Jack Williamson: Reign of Wizardry
Jun. 19th, 2016 01:32 am![[personal profile]](https://www.dreamwidth.org/img/silk/identity/user.png)
Reading Jack Williamson's Reign of Wizardry (it's one of the Retro Hugo finalists) is like stepping back into my childhood, the days when many science fiction and fantasy novels were brisk swashbuckling adventure stories based, sometimes quite openly, other times more subtly, on legends and folktales, and ancient history.
Reign of Wizardry is set in the time of the Minoan Empire, and calls on the myth of Theseus, the Athenian who killed the Minotaur and broke the hold of Minoan Crete over the Mediterranean world. In Williamson's fantasy, the power that sustains King Minos is wizardry, and Theseus must set human courage and ingenuity against supernatural forces - aided by the love of Ariadne, daughter of Minos and priestess of Cybele.

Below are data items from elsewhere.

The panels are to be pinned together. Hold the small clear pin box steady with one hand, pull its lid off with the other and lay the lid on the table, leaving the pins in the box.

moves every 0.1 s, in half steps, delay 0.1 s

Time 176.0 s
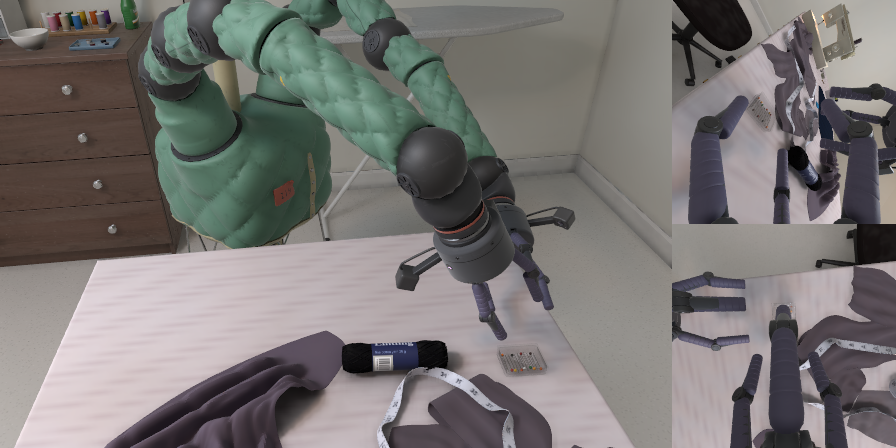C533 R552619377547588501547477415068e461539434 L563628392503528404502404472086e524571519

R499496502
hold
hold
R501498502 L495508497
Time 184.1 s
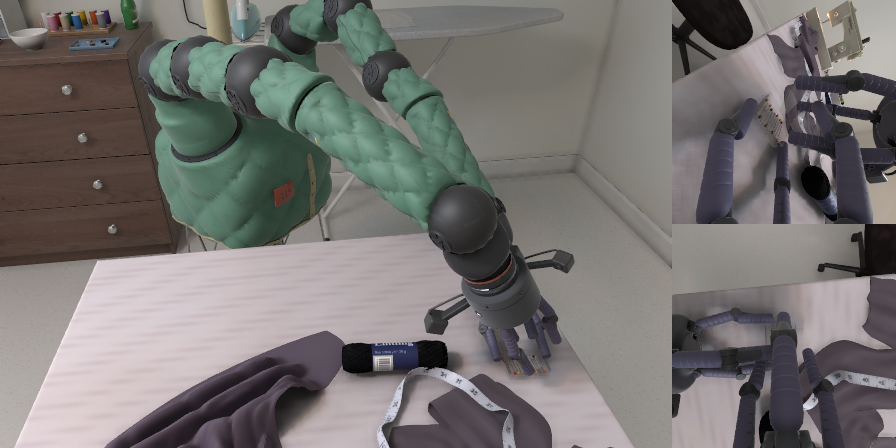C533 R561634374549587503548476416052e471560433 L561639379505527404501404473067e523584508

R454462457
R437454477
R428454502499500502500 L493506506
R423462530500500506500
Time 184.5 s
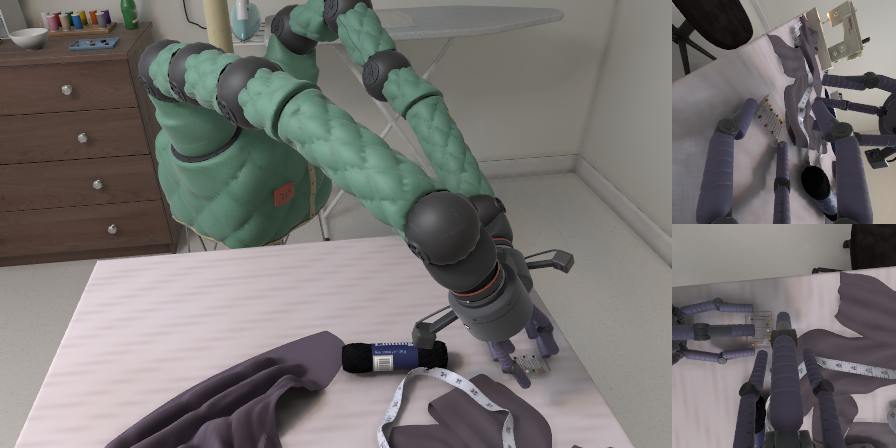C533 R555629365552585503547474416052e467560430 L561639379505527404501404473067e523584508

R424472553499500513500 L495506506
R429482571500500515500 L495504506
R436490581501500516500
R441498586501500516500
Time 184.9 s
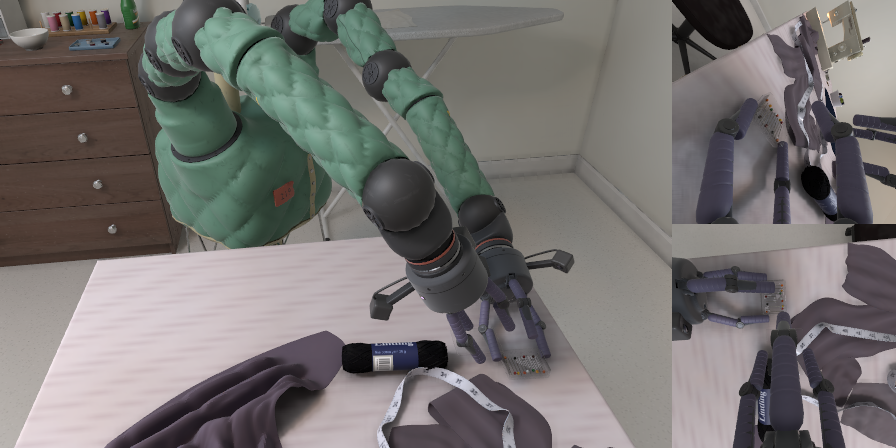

This is a very Golden Age fantasy, for all that it stays rather close to the bones of the Greek legend. The hero is from the same mould as Conan - bold, strong, smart, a warrior with a touch of barbarian nobility fighting against the decadent, cruel, and immeasurably wealthy forces of corrupt magic. The woman is a cypher who exists only to fall madly in love at the hero's passionate kiss and betray everyone she's ever known, everything she's ever believed in, to help him defeat the only world she knows. It's a fast, tightly plotted read that moves from set piece to set piece with efficiency and provides all the entertainment the reader expects.